臨時休校中に教員がテレワーク 町田市が進めるICT化

新型コロナウイルス感染症(新型肺炎)による臨時休校は、教職員の働き方にも影響を与えた。学校のICT環境整備を進める東京都町田市では、休校が決まった直後から教員が校務・指導兼用の端末を持ち帰り、自宅で仕事を行うテレワークも可能にした。テレワークにも対応できるICT環境や臨時休校に関する取り組みから見えてきた可能性について、市教委学校教育部の金木圭一・指導室長(当時)に取材した。


テレワークを可能にするICT環境の整備

テレワークを実現したICT環境について説明する金木指導室長(当時)

町田市では昨年度までに、市内に62校ある市立小中学校に、各校40台ずつの学習者用端末を配置するとともに、授業で使用する指導用と校務用を兼ねた教員用端末を1人に1台整備した。これらの端末には、全てグーグル社の「Chromebook」を採用した点が大きな特徴。クラウド上での使用を前提としていることから、インターネット環境さえあれば、いつでもどこでも作業できる。この強みが、今回の臨時休校でテレワークの実施に踏み切れたポイントとなった。

市教委では、端末上にデータが保存されない「Chromebook」を採用する中で、シンクライアント環境で校務統合型支援システムを活用できるネットワークを構築。児童生徒の個人情報などのデータは、このシンクライアント環境のネットワークで管理するようにした。その上で、個人情報などを扱わない業務はグーグルのアプリケーションを活用することで、教員同士による共同作業なども可能にし、セキュリティーの確保と利便性の両立を実現した。

こうしたICT機器の配備やネットワーク環境の構築を進めたことで、町田市では、すでに教員が自宅に教員用端末を持ち帰っており、テレワークも可能な環境が整っていた。

そんな中、2月27日に安倍晋三首相による一斉休校の要請を受け、市教委も卒業式の実施方針や課題の用意などの対応に追われた。

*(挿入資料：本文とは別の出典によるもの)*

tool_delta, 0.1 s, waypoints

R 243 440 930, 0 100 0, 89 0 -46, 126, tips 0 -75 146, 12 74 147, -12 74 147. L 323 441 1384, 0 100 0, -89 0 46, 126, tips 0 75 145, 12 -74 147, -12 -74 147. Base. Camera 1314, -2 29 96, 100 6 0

そして、休校が始まった3月初めには、教員のテレワークを認める方針を市内の小中学校に通知した。テレワークを希望する場合、教員は校長に実施日と業務内容の申請を出し、テレワークを実施する日には、業務内容と始業、終業を報告。次の出勤時に成果を報告することにした。

金木指導室長(当時)は「例えば、子育てや介護をしなければならない教員が教員用端末を持ち帰り、自宅で仕事ができるようになれば、休日にわざわざ学校に出勤しなくても済む。今後、長期休業期間中のテレワークの実施も考えられる。今回の臨時休校でのテレワーク実施は、その検討材料になるだろう」と期待を寄せる。

市教委では現在、実際にテレワークをどれくらいの教員が申請したかを調査しており、課題などの検証を行う方針だ。

休校中の対応もICTで一工夫

テレワーク以外にも、町田市内の小中学校では、グーグルのアプリケーションを活用したさまざまな取り組みがみられた。

例えば、各教室と校長室をビデオ会議ツールでつないで終業式を実施した学校や、QRコードを読み取ることで簡単なアンケートなどができるアプリケーションを利用して、保護者が子供の健康状態を回答したり、休校前にQRコードを添えた社会科の課題プリントを生徒に配り、家庭のコンピューターやスマートフォンなどから調べたことを提出させたりした工夫がみられたという。こうした好事例は、市教委のホームページでも紹介し、各学校に横展開している。

一方で、想定外のケースもあった。例えば、子供の居場所確保のため、学校で子供を預かることとなった際、その利用申請書を学校ホームページに公開したものの、プリンターのない家庭から「印刷できないがどうすればよいか」との問い合わせを受けたという。学校で利用申請書を急いで印刷して対応したものの、新たな情報を全ての家庭にどう周知させていくか、課題が残った。

金木指導室長(当時)は「1人1台環境がもっと早く実現し、子供が端末を家庭に持ち帰ることができていれば、授業配信など、他にもできたことはたくさんあった。現状では、家庭のネットワーク環境が異なる中で、さまざまな学習支援サイトを使える家庭とそうでない家庭があることを認識すべきだ」と指摘した。